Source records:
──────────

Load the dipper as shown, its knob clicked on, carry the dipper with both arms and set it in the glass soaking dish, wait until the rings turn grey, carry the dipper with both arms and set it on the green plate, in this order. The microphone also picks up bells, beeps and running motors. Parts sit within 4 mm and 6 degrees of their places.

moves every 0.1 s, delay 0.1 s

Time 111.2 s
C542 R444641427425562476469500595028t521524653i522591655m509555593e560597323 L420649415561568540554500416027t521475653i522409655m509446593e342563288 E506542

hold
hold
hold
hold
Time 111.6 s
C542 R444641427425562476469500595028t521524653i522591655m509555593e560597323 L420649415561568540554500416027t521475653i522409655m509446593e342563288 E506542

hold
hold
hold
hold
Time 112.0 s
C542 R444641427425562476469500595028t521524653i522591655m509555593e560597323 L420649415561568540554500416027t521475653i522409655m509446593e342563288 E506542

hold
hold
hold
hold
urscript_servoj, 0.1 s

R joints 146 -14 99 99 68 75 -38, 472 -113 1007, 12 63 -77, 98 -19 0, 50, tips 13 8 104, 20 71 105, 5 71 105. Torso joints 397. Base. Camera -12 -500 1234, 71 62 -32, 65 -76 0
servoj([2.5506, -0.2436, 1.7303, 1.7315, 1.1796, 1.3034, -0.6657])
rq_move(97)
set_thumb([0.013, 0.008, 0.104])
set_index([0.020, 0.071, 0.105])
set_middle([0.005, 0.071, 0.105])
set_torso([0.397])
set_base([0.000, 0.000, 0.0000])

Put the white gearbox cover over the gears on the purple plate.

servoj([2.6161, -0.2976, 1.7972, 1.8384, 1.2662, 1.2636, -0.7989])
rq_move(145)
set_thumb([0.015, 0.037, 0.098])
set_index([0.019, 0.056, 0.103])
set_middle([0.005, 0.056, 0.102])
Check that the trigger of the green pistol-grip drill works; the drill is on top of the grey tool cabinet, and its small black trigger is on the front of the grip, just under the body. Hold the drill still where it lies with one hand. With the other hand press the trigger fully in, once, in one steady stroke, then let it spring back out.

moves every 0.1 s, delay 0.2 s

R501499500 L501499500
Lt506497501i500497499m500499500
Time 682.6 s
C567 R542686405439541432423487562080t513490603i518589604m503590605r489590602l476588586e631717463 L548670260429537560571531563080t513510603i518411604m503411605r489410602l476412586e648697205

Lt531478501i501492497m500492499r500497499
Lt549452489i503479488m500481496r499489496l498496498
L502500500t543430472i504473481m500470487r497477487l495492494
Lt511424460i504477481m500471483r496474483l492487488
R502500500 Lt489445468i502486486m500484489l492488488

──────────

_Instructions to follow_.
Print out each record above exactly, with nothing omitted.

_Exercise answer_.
Load the dipper as shown, its knob clicked on, carry the dipper with both arms and set it in the glass soaking dish, wait until the rings turn grey, carry the dipper with both arms and set it on the green plate, in this order. The microphone also picks up bells, beeps and running motors. Parts sit within 4 mm and 6 degrees of their places.

moves every 0.1 s, delay 0.1 s

Time 111.2 s
C542 R444641427425562476469500595028t521524653i522591655m509555593e560597323 L420649415561568540554500416027t521475653i522409655m509446593e342563288 E506542

hold
hold
hold
hold
Time 111.6 s
C542 R444641427425562476469500595028t521524653i522591655m509555593e560597323 L420649415561568540554500416027t521475653i522409655m509446593e342563288 E506542

hold
hold
hold
hold
Time 112.0 s
C542 R444641427425562476469500595028t521524653i522591655m509555593e560597323 L420649415561568540554500416027t521475653i522409655m509446593e342563288 E506542

hold
hold
hold
hold
urscript_servoj, 0.1 s

R joints 146 -14 99 99 68 75 -38, 472 -113 1007, 12 63 -77, 98 -19 0, 50, tips 13 8 104, 20 71 105, 5 71 105. Torso joints 397. Base. Camera -12 -500 1234, 71 62 -32, 65 -76 0
servoj([2.5506, -0.2436, 1.7303, 1.7315, 1.1796, 1.3034, -0.6657])
rq_move(97)
set_thumb([0.013, 0.008, 0.104])
set_index([0.020, 0.071, 0.105])
set_middle([0.005, 0.071, 0.105])
set_torso([0.397])
set_base([0.000, 0.000, 0.0000])

Put the white gearbox cover over the gears on the purple plate.

servoj([2.6161, -0.2976, 1.7972, 1.8384, 1.2662, 1.2636, -0.7989])
rq_move(145)
set_thumb([0.015, 0.037, 0.098])
set_index([0.019, 0.056, 0.103])
set_middle([0.005, 0.056, 0.102])
Check that the trigger of the green pistol-grip drill works; the drill is on top of the grey tool cabinet, and its small black trigger is on the front of the grip, just under the body. Hold the drill still where it lies with one hand. With the other hand press the trigger fully in, once, in one steady stroke, then let it spring back out.

moves every 0.1 s, delay 0.2 s

R501499500 L501499500
Lt506497501i500497499m500499500
Time 682.6 s
C567 R542686405439541432423487562080t513490603i518589604m503590605r489590602l476588586e631717463 L548670260429537560571531563080t513510603i518411604m503411605r489410602l476412586e648697205

Lt531478501i501492497m500492499r500497499
Lt549452489i503479488m500481496r499489496l498496498
L502500500t543430472i504473481m500470487r497477487l495492494
Lt511424460i504477481m500471483r496474483l492487488
R502500500 Lt489445468i502486486m500484489l492488488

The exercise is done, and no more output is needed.